Post date: May 28, 2020 2:52:10 AM
interesting:
"The meaning maintenance model was first proposed by three psychologists – Steven Heine, Travis Proulx and Kathleen Vohs – in 2006. They were inspired by the French-Algerian philosopher Albert Camus, who argued that the human mind continuously attempts to construct a view of reality as a single, coherent whole – an urge he described in The Myth of Sisyphus (1942) as ‘nostalgia for unity’.
Heine and his team proposed that our mental representation of the world is like a delicate web of interconnected beliefs, documenting the relations between ourselves and the people, places and objects around us. When we are confronted with an apparently inexplicable event that appears to break that framework, we feel profound uncertainty – the ‘feeling of the absurd’.

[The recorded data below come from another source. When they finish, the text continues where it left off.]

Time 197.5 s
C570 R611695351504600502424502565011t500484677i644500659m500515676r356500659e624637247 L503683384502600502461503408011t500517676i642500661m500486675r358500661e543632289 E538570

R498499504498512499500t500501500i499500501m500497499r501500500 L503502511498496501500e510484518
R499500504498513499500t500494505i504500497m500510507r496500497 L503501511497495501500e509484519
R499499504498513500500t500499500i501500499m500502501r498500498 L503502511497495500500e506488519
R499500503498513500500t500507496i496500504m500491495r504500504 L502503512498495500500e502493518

... a phenomenon that the psychologists described as ‘fluid compensation’. This involves ‘retreating to a safe place where the world makes sense again’, Heine told me.
... At a neural level, the discomfort prompted by the absurd appears to share the same processing as physical pain. In another experiment, Heine and his collaborators gave volunteers the painkiller acetaminophen or a placebo before either watching a clip from Lynch’s surreal film Rabbits (2002) or writing a short essay about death. In both cases, the volunteers who took the painkiller showed reduced fluid compensation afterwards, compared with those who took a placebo."
(more @ psyche.co)
in any event, i highly recommend Camus's The Myth of Sisyphus. it will change the way you look at life.